Objective: To develop and evaluate a questionnaire assessing nurses' self-efficacy for labor support and to describe nurses' perceptions of factors assisting and preventing the provision of labor support.
Design: Two surveys completed by participants.
Setting: Five Canadian hospitals.
Participants: For Phase 1, 81% (55/68) of maternity nurses at one hospital participated; for Phase 2, 88% (152/173) of labor and delivery (L&D) nurses at four hospitals participated.
Main outcomes: Phase 1, psychometric properties of a new scale; Phase 2, nurses' self-efficacy for labor support and content analysis of nurses' comments.

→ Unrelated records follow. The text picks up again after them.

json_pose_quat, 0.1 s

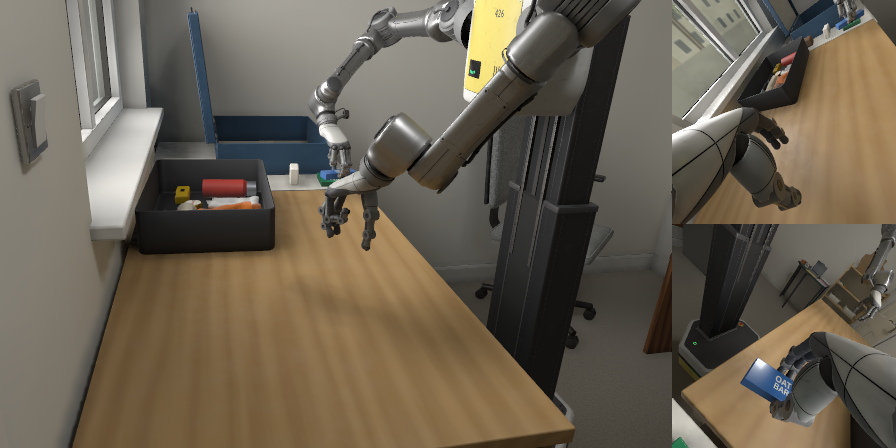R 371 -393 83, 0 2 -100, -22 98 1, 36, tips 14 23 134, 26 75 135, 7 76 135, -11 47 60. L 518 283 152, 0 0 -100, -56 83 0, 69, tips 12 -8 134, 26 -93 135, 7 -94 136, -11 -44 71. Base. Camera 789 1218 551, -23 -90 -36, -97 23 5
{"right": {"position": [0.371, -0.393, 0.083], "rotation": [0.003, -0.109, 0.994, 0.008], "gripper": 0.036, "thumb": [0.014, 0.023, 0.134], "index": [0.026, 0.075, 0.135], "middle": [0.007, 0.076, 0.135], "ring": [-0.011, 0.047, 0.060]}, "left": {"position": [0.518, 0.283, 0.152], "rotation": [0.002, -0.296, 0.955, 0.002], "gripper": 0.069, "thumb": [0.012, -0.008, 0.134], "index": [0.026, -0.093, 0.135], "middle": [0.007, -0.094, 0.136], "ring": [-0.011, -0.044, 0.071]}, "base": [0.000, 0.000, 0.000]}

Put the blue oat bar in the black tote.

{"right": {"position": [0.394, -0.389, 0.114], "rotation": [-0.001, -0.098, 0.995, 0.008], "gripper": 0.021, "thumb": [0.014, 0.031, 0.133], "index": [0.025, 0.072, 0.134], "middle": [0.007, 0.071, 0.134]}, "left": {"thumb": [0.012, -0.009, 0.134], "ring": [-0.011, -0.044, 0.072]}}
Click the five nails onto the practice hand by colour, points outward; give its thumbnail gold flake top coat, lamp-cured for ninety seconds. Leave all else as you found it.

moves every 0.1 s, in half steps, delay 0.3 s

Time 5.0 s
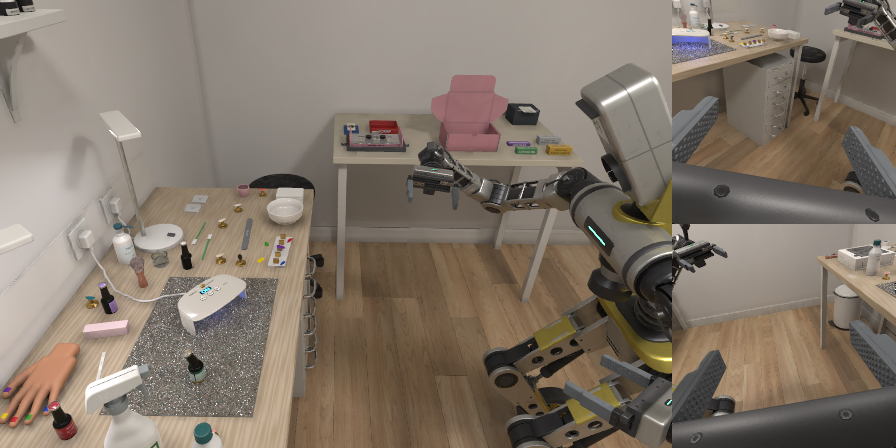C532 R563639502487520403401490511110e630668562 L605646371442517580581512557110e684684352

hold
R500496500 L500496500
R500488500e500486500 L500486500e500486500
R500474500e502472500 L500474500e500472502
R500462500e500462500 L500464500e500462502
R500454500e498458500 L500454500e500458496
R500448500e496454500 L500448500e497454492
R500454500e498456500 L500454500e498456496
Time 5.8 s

Results: Phase 1: The Cronbach's alpha coefficient of the self-efficacy scale was .98, with a test-retest correlation of r(s) = .93. Higher (more positive) self-efficacy scores were found for L&D nurses compared with postpartum nurses, p < .0001. Phase 2: Mean self-efficacy scores for L&D nurses were high (range 86.9 to 92.1 out of 98). Written comments (n = 304) about the influencing factors in each work setting were coded into the following categories: staffing, physical environment, teamwork, management support, and negative staff attitudes.
Conclusions: Phase 1 provided beginning evidence of the reliability and validity of the Self-Efficacy Labor Support Scale. Phase 2 found that L&D nurses' self-efficacy or confidence to provide labor support was high. Therefore, it is recommended that future attention needs to be focused on factors related to the provision of labor support (staffing, physical environment, teamwork, management support, and negative staff attitudes). Attention to organizational factors is vital if nurses are the professional group to provide the evidence-based practice of continuous support for women in labor.